Скорее всего именно угроза вероятной стрижки, хоть и не слишком серьезная, произвела на мальчика решающее действие, он в два счета обулся и встал с кровати. На нем был грязный свитер, выкрашенный домашним хитроумным способом так, чтобы на груди образовались разводы наподобие стрелковой мишени, и джинсы с дерматиновыми круглыми заплатами на коленях. Павлик скептически покачал головой:
– Видал, прифраерился юноша из приличного дома. Тебя ведь после всей этой заразы ни в какой «Дарье» не ототрешь! Ничего, завтра с утра двинешь со мной в Сандуны. Я тебе в парилке массаж флотский устрою, а заодно салазки загну.
Даже в хипповой своей униформе Борька был поразительно красив совершенно еще не осознанной, бескорыстной и потому особо покоряющей красотой: белокурые густые волосы, закрывая уши, касались нежной шеи, длинные девичьи ресницы затеняли глаза, он все время улыбался, добродушно и чуть бестолково, обнажая замечательные, крупные, какие-то очень новые зубы.
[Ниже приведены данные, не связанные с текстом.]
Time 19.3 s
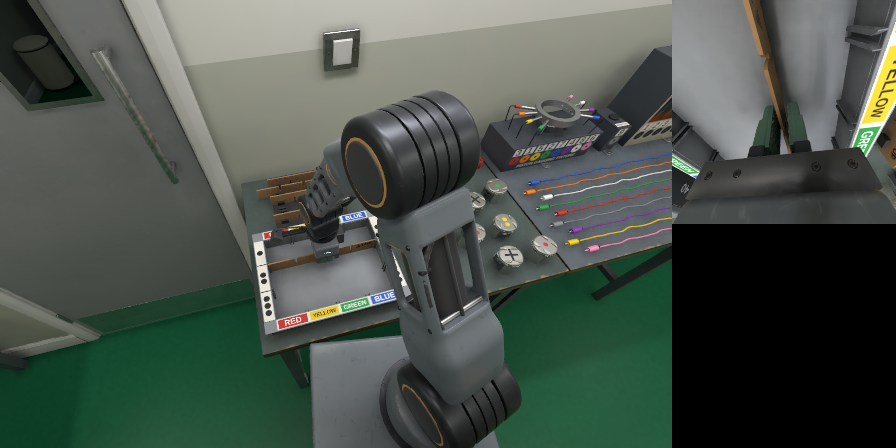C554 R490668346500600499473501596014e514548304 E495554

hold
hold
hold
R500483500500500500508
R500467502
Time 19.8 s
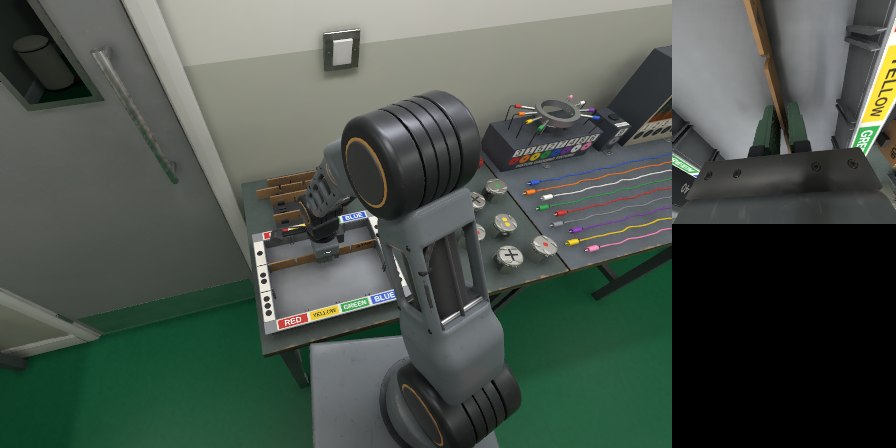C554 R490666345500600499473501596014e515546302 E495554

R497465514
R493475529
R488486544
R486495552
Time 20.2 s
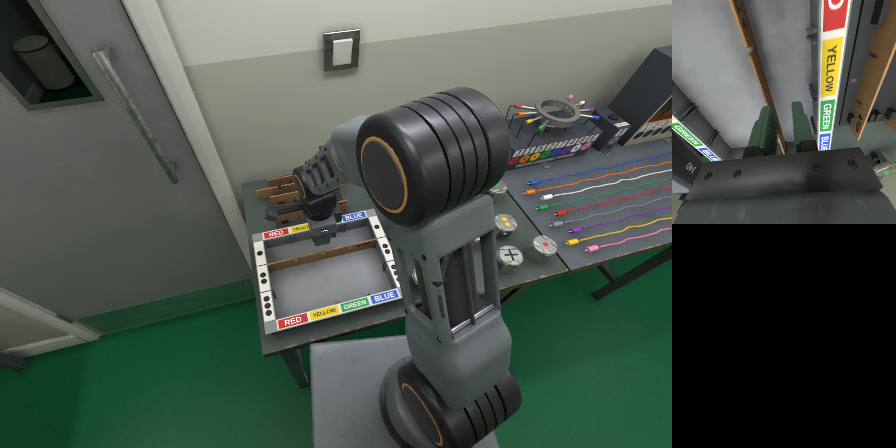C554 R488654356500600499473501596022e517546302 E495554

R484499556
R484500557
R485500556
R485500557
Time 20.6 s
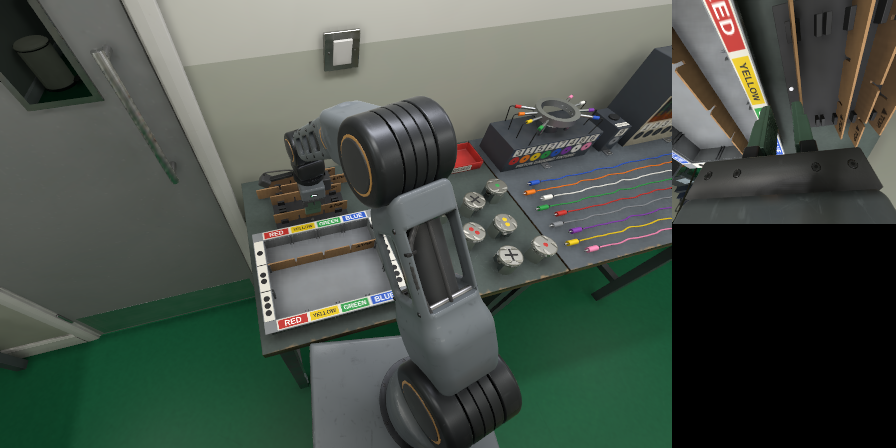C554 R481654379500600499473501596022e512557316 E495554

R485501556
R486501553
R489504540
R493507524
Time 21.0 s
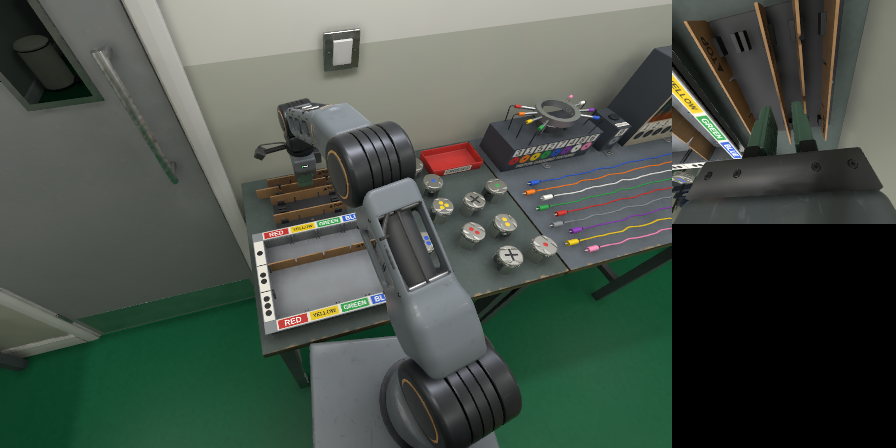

Принц из киносказки, иного сравнения и не подберешь.
Я вспомнил всех записных красавцев нашего выпуска, всех танцоров, ухарей, стиляг и спортсменов – нет, такими они не были, даже у самых ярких и самоуверенных из них проскальзывала в облике либо прыщавая скованность, либо юношеская угловатость.
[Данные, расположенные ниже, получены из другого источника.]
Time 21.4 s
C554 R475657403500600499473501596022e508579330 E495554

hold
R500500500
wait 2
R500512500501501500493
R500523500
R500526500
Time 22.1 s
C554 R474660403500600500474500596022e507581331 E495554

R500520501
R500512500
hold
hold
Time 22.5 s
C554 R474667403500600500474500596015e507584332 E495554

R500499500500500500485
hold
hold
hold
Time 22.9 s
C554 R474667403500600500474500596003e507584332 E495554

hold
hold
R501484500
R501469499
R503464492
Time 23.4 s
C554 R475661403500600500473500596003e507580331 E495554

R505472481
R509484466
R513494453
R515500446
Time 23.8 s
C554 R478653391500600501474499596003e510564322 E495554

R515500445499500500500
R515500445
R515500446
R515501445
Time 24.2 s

– Тебе не страшно тут одному? – спросил я Борьку, осознавая со стыдом позорное благоразумие своего вопроса.
– А вам разве дома страшно? – ответил он мне с простодушием, вполне, вероятно, лукавым, в полутьме я не сумел в этом убедиться окончательно.
– А потом, я не один вовсе, – он кивнул головой в сторону соседней комнаты, – нас тут целая...
– Гоп-компания, – уточнил саркастически Павлик и направился к двери.
Борька засмеялся и признался с неожиданным в таком месте барством:
– Они храпят во сне, а я этого не выношу. Из-за этого даже из пионерлагеря бегал.
– Ничего, в армии привыкнешь, – пообещал Павлик и распахнул дверь. Пропахшая табаком, потом, затхлым теплом соседняя комната была совершенно пуста. Загоревшаяся под потолком лампочка осветила грязный, истоптанный пол, похабные рисунки и английские надписи на обоях что-то на ту же классическую тему любви и войны, а также два широких, двуспальных продавленных матраца, еще хранящих следы человеческих тел. Дверь в противоположном конце комнаты была приоткрыта.